Tsimane Health and Life History Project

3.2 Food production and need

Hunting, fishing and horticultural activities vary in their difficulty, length of time required to learn and master, and their energetic return rates (Gurven et al. 2006; Gurven and Kaplan 2006). While the average hunt yields a per-capita return of 9,119 calories, the standard deviation is 20,199 calories, resulting in a coefficient of variation of 2.22 (n=3,199 hunts).
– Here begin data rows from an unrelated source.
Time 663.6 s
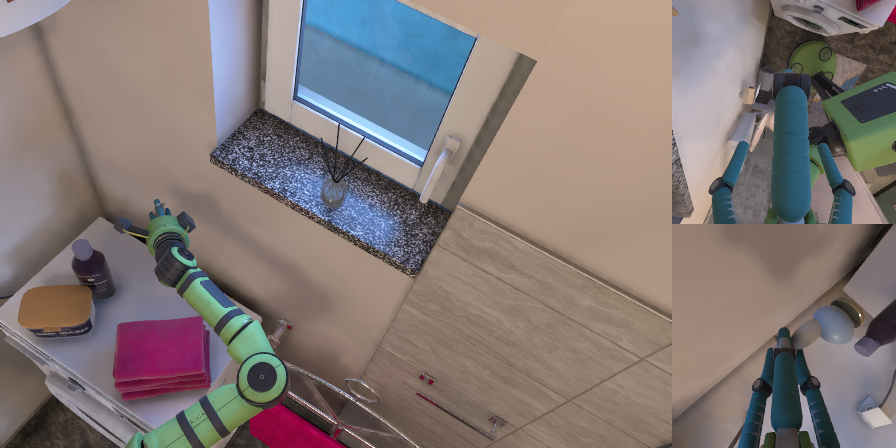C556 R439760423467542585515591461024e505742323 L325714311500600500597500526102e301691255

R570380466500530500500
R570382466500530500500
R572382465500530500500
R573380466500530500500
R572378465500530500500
Most notably, 45% of these hunting events yield no returns; for adult men, this amounts to roughly 15 (out of average 36 hours) hours of hunting effort without gain each month. Although fishing is usually thought of as relatively low risk, our data reveal a similar level of variability as in hunting: fishing events yield a mean return of 2,218±6,105 calories, resulting in a coefficient of variation of 2.75; 21% of the 6,896 fishing events yielded no returns; this amounts to about 2.5 (out of average 14 hours) hours of fishing effort without gain by a Tsimane adult each month.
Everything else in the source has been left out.